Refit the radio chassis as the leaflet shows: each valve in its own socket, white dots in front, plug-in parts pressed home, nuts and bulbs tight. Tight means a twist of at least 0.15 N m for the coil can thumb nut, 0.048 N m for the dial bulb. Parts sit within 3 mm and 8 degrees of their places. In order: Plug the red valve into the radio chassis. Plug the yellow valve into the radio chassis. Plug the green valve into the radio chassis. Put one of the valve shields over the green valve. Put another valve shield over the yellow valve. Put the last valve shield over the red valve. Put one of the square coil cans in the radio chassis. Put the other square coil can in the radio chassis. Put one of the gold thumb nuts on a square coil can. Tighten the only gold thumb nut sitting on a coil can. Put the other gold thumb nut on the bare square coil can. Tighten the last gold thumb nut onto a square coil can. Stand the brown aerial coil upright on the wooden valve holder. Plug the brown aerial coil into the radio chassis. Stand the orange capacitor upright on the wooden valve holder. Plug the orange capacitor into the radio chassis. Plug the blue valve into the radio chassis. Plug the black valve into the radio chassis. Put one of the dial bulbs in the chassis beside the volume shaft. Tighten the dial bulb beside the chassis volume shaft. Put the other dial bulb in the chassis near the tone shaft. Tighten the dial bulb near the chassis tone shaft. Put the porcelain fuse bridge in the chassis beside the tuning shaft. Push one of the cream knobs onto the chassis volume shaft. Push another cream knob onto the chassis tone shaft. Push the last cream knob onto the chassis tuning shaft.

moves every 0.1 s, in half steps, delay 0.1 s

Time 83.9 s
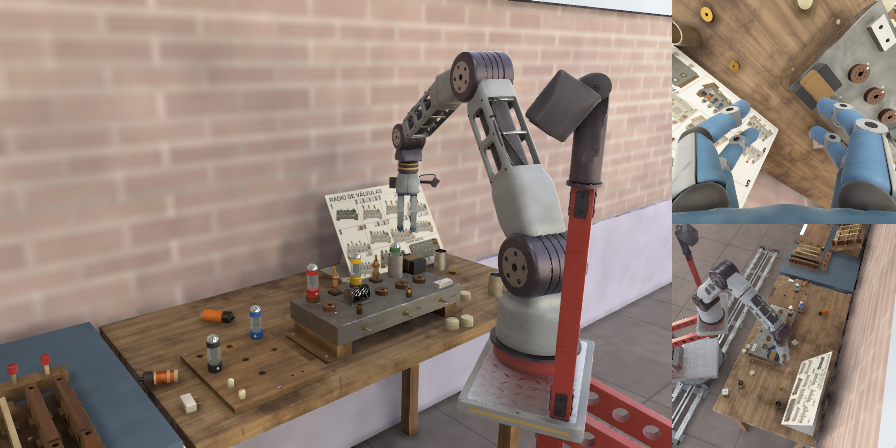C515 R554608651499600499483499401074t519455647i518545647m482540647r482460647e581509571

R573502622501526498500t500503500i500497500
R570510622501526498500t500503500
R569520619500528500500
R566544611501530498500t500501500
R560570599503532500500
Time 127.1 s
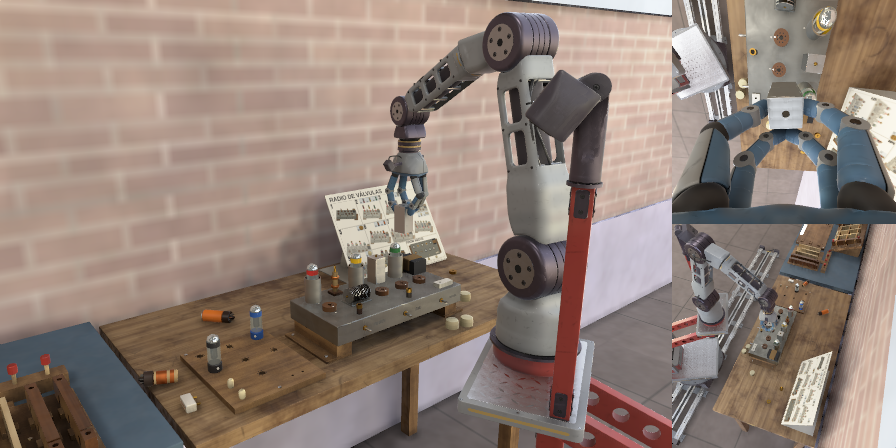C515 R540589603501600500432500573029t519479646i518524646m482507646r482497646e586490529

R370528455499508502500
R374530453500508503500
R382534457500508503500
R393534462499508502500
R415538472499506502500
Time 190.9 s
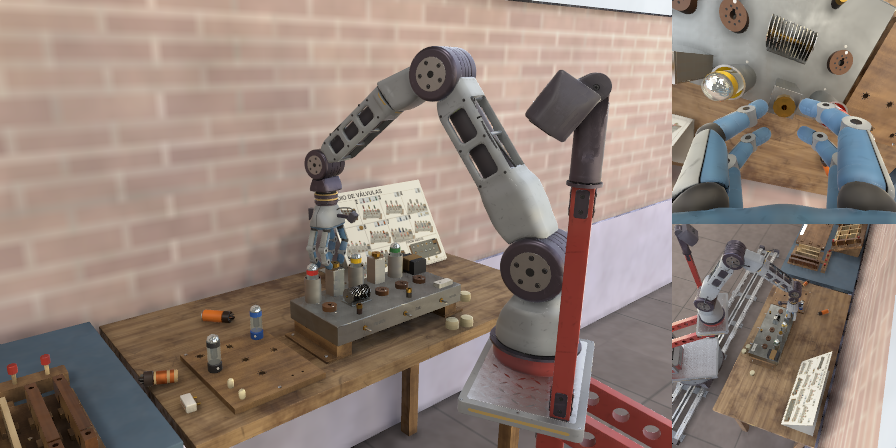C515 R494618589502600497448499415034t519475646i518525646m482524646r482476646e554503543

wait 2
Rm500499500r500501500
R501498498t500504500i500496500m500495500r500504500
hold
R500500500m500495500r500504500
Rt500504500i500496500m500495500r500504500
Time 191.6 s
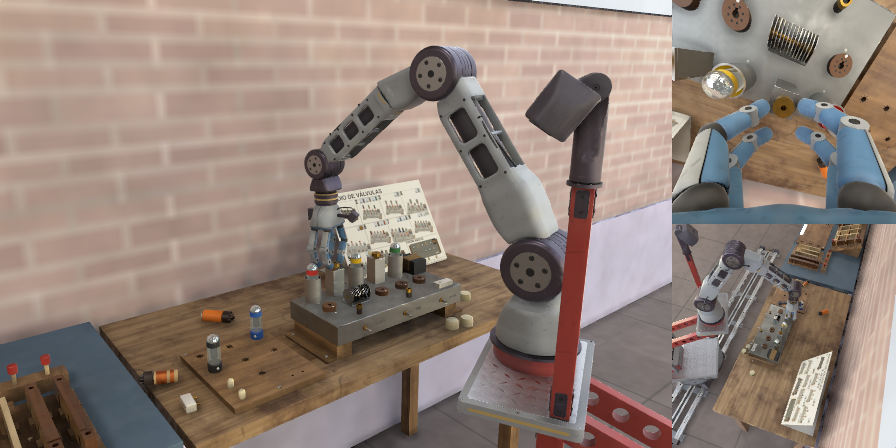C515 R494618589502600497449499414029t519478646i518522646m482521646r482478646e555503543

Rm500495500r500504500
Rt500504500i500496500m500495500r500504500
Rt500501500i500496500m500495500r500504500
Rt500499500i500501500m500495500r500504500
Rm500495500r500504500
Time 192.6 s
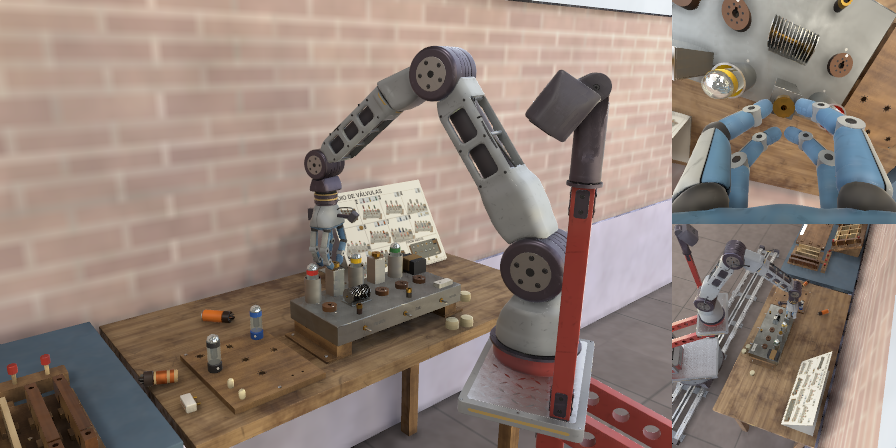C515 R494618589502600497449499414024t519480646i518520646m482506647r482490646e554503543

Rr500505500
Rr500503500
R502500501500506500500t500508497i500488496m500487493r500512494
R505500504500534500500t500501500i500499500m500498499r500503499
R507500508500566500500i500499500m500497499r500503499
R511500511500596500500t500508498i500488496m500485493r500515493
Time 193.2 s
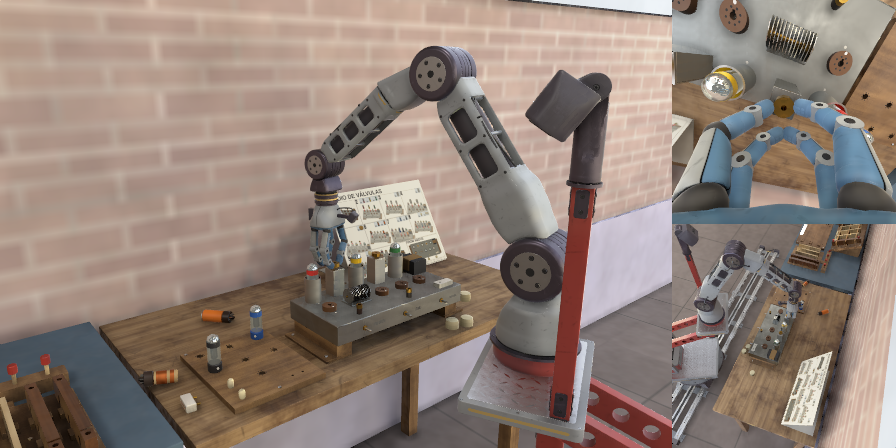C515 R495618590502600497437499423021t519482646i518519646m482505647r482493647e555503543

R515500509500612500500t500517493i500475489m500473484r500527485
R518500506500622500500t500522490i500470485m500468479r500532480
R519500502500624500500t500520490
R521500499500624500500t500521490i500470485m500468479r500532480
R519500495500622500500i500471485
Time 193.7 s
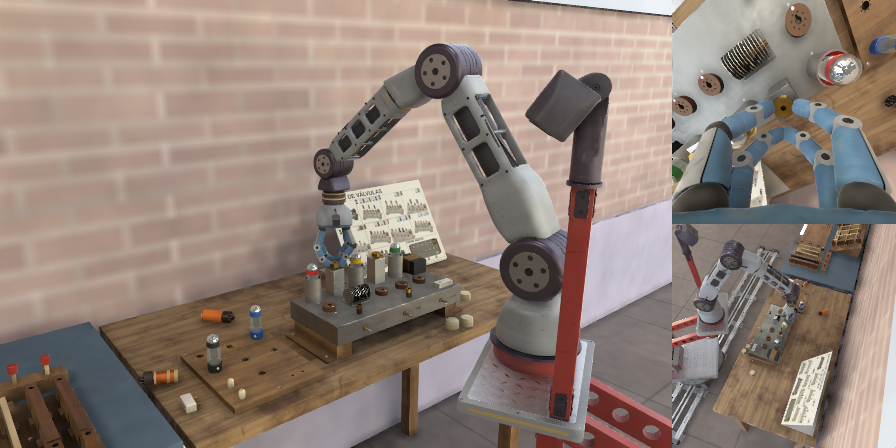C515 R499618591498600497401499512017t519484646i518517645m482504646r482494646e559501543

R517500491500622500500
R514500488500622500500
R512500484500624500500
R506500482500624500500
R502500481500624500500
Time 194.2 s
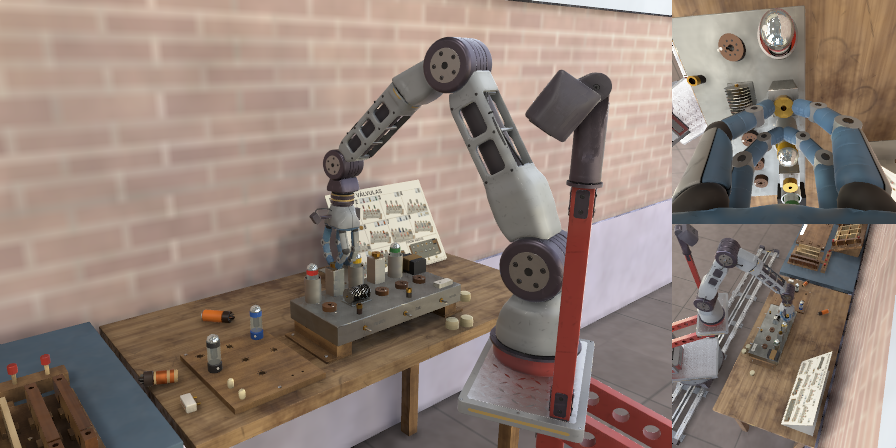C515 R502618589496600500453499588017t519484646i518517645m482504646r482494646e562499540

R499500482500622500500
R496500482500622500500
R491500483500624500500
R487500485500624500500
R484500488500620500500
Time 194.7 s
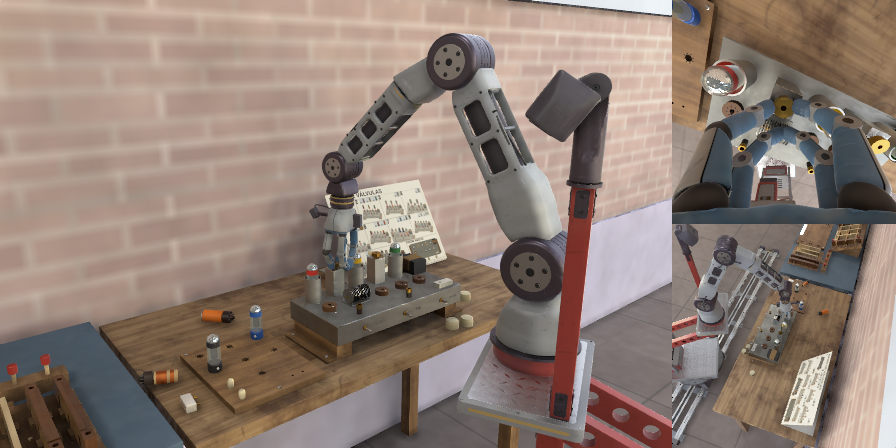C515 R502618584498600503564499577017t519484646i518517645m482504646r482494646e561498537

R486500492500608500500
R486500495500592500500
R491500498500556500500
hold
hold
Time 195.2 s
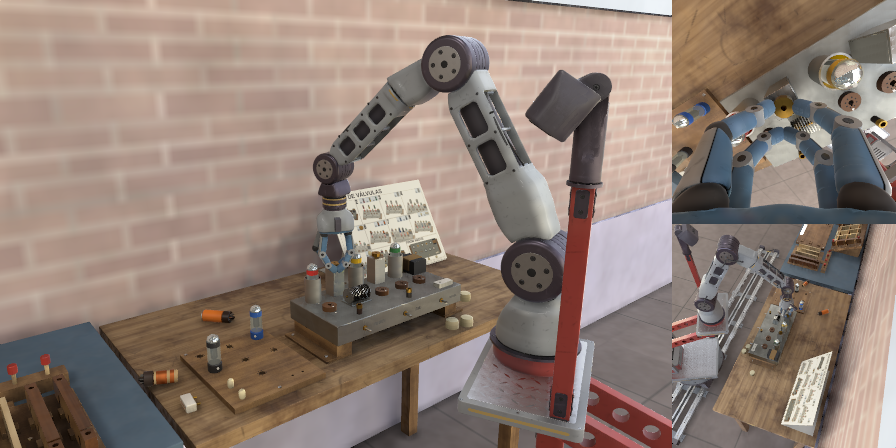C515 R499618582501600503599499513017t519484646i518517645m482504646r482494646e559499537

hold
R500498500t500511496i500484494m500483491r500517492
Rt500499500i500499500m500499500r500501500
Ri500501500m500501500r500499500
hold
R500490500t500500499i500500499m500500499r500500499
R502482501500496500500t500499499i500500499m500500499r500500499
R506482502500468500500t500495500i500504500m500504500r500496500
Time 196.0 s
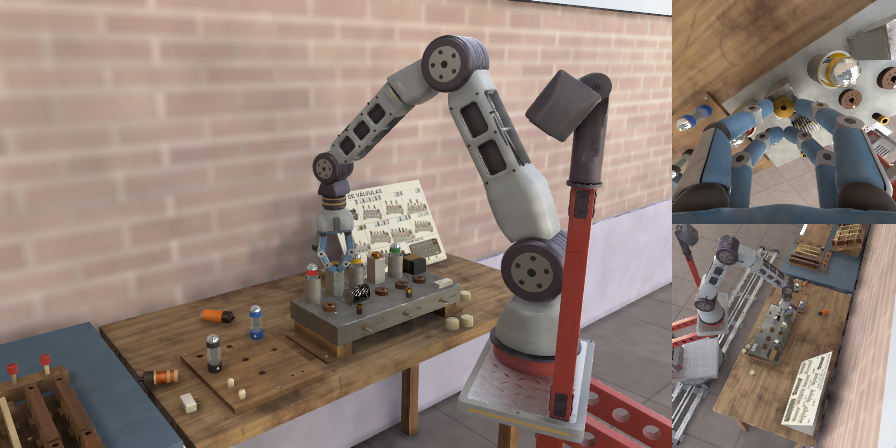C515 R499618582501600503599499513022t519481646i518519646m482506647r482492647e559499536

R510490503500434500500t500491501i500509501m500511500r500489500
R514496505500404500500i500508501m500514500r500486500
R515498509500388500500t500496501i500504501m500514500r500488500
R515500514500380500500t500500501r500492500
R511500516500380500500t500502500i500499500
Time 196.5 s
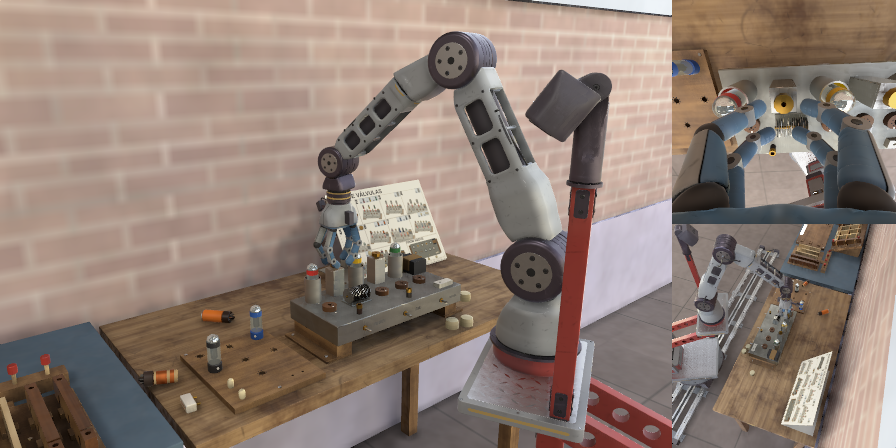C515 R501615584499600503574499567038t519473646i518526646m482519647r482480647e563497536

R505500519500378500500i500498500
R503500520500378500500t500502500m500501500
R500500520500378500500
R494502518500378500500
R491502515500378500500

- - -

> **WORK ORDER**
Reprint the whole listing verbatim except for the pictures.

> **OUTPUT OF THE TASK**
Refit the radio chassis as the leaflet shows: each valve in its own socket, white dots in front, plug-in parts pressed home, nuts and bulbs tight. Tight means a twist of at least 0.15 N m for the coil can thumb nut, 0.048 N m for the dial bulb. Parts sit within 3 mm and 8 degrees of their places. In order: Plug the red valve into the radio chassis. Plug the yellow valve into the radio chassis. Plug the green valve into the radio chassis. Put one of the valve shields over the green valve. Put another valve shield over the yellow valve. Put the last valve shield over the red valve. Put one of the square coil cans in the radio chassis. Put the other square coil can in the radio chassis. Put one of the gold thumb nuts on a square coil can. Tighten the only gold thumb nut sitting on a coil can. Put the other gold thumb nut on the bare square coil can. Tighten the last gold thumb nut onto a square coil can. Stand the brown aerial coil upright on the wooden valve holder. Plug the brown aerial coil into the radio chassis. Stand the orange capacitor upright on the wooden valve holder. Plug the orange capacitor into the radio chassis. Plug the blue valve into the radio chassis. Plug the black valve into the radio chassis. Put one of the dial bulbs in the chassis beside the volume shaft. Tighten the dial bulb beside the chassis volume shaft. Put the other dial bulb in the chassis near the tone shaft. Tighten the dial bulb near the chassis tone shaft. Put the porcelain fuse bridge in the chassis beside the tuning shaft. Push one of the cream knobs onto the chassis volume shaft. Push another cream knob onto the chassis tone shaft. Push the last cream knob onto the chassis tuning shaft.

moves every 0.1 s, in half steps, delay 0.1 s

Time 83.9 s
C515 R554608651499600499483499401074t519455647i518545647m482540647r482460647e581509571

R573502622501526498500t500503500i500497500
R570510622501526498500t500503500
R569520619500528500500
R566544611501530498500t500501500
R560570599503532500500
Time 127.1 s
C515 R540589603501600500432500573029t519479646i518524646m482507646r482497646e586490529

R370528455499508502500
R374530453500508503500
R382534457500508503500
R393534462499508502500
R415538472499506502500
Time 190.9 s
C515 R494618589502600497448499415034t519475646i518525646m482524646r482476646e554503543

wait 2
Rm500499500r500501500
R501498498t500504500i500496500m500495500r500504500
hold
R500500500m500495500r500504500
Rt500504500i500496500m500495500r500504500
Time 191.6 s
C515 R494618589502600497449499414029t519478646i518522646m482521646r482478646e555503543

Rm500495500r500504500
Rt500504500i500496500m500495500r500504500
Rt500501500i500496500m500495500r500504500
Rt500499500i500501500m500495500r500504500
Rm500495500r500504500
Time 192.6 s
C515 R494618589502600497449499414024t519480646i518520646m482506647r482490646e554503543

Rr500505500
Rr500503500
R502500501500506500500t500508497i500488496m500487493r500512494
R505500504500534500500t500501500i500499500m500498499r500503499
R507500508500566500500i500499500m500497499r500503499
R511500511500596500500t500508498i500488496m500485493r500515493
Time 193.2 s
C515 R495618590502600497437499423021t519482646i518519646m482505647r482493647e555503543

R515500509500612500500t500517493i500475489m500473484r500527485
R518500506500622500500t500522490i500470485m500468479r500532480
R519500502500624500500t500520490
R521500499500624500500t500521490i500470485m500468479r500532480
R519500495500622500500i500471485
Time 193.7 s
C515 R499618591498600497401499512017t519484646i518517645m482504646r482494646e559501543

R517500491500622500500
R514500488500622500500
R512500484500624500500
R506500482500624500500
R502500481500624500500
Time 194.2 s
C515 R502618589496600500453499588017t519484646i518517645m482504646r482494646e562499540

R499500482500622500500
R496500482500622500500
R491500483500624500500
R487500485500624500500
R484500488500620500500
Time 194.7 s
C515 R502618584498600503564499577017t519484646i518517645m482504646r482494646e561498537

R486500492500608500500
R486500495500592500500
R491500498500556500500
hold
hold
Time 195.2 s
C515 R499618582501600503599499513017t519484646i518517645m482504646r482494646e559499537

hold
R500498500t500511496i500484494m500483491r500517492
Rt500499500i500499500m500499500r500501500
Ri500501500m500501500r500499500
hold
R500490500t500500499i500500499m500500499r500500499
R502482501500496500500t500499499i500500499m500500499r500500499
R506482502500468500500t500495500i500504500m500504500r500496500
Time 196.0 s
C515 R499618582501600503599499513022t519481646i518519646m482506647r482492647e559499536

R510490503500434500500t500491501i500509501m500511500r500489500
R514496505500404500500i500508501m500514500r500486500
R515498509500388500500t500496501i500504501m500514500r500488500
R515500514500380500500t500500501r500492500
R511500516500380500500t500502500i500499500
Time 196.5 s
C515 R501615584499600503574499567038t519473646i518526646m482519647r482480647e563497536

R505500519500378500500i500498500
R503500520500378500500t500502500m500501500
R500500520500378500500
R494502518500378500500
R491502515500378500500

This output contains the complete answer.